Reading your journey was incredible. I felt understood and not so alone. Like you, I went no contact. Like you, I grieved for what I didn’t have, fought for who I was always meant to be. Healing is never ending but your raw honesty and bravery in sharing and continuing to find yourself is inspiring. ((Hugs))
J**N
Knowledgeable experience with Narcissism
A great perspective on Narcissism. The Author provides a very relatable read if you have a Narcissist in your life. Her experience shows there is light at the end of the tunnel, and you too can find your strength to heal from emotional abuse. The Author also has a journal that will help you on your healing journey. Highly recommend both!
C**L
Easy read, raw and real
After following this author on Facebook for months and being a huge fan of her work there, I expected her story to be a little more traumatic for her level of understanding of human emotion. The high sensitivity and intellectual personality feels emotion deeper as an empath and this shows through the memories she brings up. Her writing ability and depth of content online is not matched in this book in my opinion. I would rather see a book of the caliber of the online discourse over this story. Of course, I was raised in a cult so my perception of trauma is on a different level than most… nonetheless, it’s a heartbreaking, easy read of the impacts of conditional love on a child and how long lasting over generations the repercussions of this type of trauma can be. I anticipate a much better book ahead from this pen as she is curating an even better framework of analysis on her childhood as she is clearly doing work in trauma therapy with a strong counselor or therapist or authors who are having the intended outcome of helping her heal her aching heart & spirit from decades of rejection and pain. Well done and keep up the transparency!
K**R
What parental narcissistic abuse & healing from it really look like.
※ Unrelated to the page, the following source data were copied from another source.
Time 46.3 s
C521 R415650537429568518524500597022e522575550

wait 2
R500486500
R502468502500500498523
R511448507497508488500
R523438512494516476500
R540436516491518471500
Detailed, moving account of life with & healing from a brutal narcissistic parent. A great testament to doing one of the most painful & difficult things a child can do: going no contact with an offending parent. The author's optimism keeps the book from becoming depressing and is a compelling read. Having grown up with two narcissistic parents, I understand the enormous courage it takes to publicly share one's story. Highly recommend if you think your parent is a narcissist or if you know someone who might be living in this abusive situation.
L**A
Inspiring, honest, and amazing!
This book was so easy to read and kept you wanting to know more. Kylie’s story is heartbreaking, but inspiring as to how she takes her life back. It is the perfect book for anyone who has ever known a narcissist. It makes you feel heard and seen. She did a fantastic job writing and sharing her story!